A veteran New York-based musician who has played with everyone from pianist Joanne Brackeen to drummer Matt Wilson as well as authoring three best-selling guitar instruction books, Green’s change to show off his superior composing and arranging chops literally came about by accident; in 2006 he sprained his wrists and couldn’t play for 10 weeks. Spending his time viewing hard-boiled film classics during this hiatus, Green decided to compose themes which reflect that atmospheric genre, yet reinterpret its textures using his knowledge of more contemporary jazz and rock.
That’s more contemporary, not contemporary, since the guitarist and his top-flight sidemen avoid any nods to contemporary pop/jazz. With arrangements designed to make the sextet sound bigger than it is, the group also stays clear of anything remotely atonal, while still creating high-class sounds that would impress any committed jazzer. High standards are no surprise, since Green’s associates are some of New York most accomplished and in demand younger players. Trumpeter Russ Johnson for instance works with bassist Michael Bates; drummer Mark Ferber plays with pianist James Carney; and bassist John Hebert has backed pianist Uri Caine and trombonist Joe Fiedler.
While the bassist sticks to time-keeping throughout, Ferber has a chance to expose his ruffs drags and other percussion decorations. Furthermore many of the compositions are designed to showcase one or another of the players. At points Johnston’s grace notes and burnished triplets get proper workouts, at times shaded and stalked by Green’s ringing guitar vamps or sympathetic comping. Other pieces match slurred note bursts from the guitarist with muted capillary burrs from trombonist JC Sanford. Still others launch a series of chiming guitar that meet up with tenor saxophonist Bill McHenry’s honking and hocketing flutter-tonguing.

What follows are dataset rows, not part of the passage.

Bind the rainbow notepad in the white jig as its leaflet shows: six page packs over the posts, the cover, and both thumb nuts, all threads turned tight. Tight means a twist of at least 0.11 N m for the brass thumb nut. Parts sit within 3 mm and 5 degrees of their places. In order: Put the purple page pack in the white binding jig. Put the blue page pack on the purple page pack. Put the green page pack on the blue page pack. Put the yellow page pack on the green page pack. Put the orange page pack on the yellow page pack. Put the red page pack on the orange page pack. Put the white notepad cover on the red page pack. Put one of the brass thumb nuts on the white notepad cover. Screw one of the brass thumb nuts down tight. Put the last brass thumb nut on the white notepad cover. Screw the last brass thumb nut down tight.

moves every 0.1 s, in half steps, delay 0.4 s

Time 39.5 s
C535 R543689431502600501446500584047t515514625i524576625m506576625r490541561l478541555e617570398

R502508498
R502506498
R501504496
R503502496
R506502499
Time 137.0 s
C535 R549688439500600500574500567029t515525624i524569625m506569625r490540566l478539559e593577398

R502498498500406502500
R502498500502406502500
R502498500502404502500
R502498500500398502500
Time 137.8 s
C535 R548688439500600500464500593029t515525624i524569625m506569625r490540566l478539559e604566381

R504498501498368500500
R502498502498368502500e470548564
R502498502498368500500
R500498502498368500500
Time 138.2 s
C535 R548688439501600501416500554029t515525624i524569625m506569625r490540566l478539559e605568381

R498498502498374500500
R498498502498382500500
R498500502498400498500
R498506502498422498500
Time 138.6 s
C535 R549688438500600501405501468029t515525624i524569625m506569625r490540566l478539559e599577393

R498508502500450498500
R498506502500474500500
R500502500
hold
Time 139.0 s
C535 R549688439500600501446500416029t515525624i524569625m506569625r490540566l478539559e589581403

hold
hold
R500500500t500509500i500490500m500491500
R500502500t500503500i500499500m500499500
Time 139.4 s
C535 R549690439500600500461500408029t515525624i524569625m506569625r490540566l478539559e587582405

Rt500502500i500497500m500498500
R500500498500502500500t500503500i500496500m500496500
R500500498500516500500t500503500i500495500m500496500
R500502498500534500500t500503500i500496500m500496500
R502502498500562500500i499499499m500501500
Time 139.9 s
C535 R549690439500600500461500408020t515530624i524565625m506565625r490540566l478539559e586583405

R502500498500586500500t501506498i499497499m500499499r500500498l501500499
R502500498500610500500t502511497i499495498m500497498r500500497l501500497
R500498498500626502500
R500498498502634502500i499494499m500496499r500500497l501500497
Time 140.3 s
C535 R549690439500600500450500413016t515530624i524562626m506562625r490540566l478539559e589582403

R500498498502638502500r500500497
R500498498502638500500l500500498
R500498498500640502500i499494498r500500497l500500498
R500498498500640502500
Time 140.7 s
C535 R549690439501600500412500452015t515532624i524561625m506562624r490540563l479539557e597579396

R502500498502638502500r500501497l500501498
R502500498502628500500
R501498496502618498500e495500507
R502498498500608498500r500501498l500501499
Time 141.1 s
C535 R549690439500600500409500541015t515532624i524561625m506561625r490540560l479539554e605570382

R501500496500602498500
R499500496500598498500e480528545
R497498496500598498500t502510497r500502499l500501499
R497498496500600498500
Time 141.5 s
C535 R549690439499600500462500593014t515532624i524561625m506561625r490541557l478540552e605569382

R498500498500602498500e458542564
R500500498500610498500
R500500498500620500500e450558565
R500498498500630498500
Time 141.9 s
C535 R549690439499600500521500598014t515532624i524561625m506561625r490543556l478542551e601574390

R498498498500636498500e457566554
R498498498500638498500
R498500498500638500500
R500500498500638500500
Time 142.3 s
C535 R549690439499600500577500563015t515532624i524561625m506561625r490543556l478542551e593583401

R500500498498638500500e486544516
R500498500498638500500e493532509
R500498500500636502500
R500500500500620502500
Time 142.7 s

“Black Roses,” co-written by co-producer, trumpeter John McNeil – who records in a similar updated retro-Cool style – is probably the CD’s most characteristic piece. Building on sharp guitar licks and band pedal point with the trumpet part portraying a nostalgic timbre, Green’s rasgueado fills provide the proper backing to showcase mellow Sanford riffs and quivering saxophone vibrations. Before the harmonized horns take the melody out, the guitarist’s frenetic chording reintroduce the head and Johnson recaps a variant of his initial solo.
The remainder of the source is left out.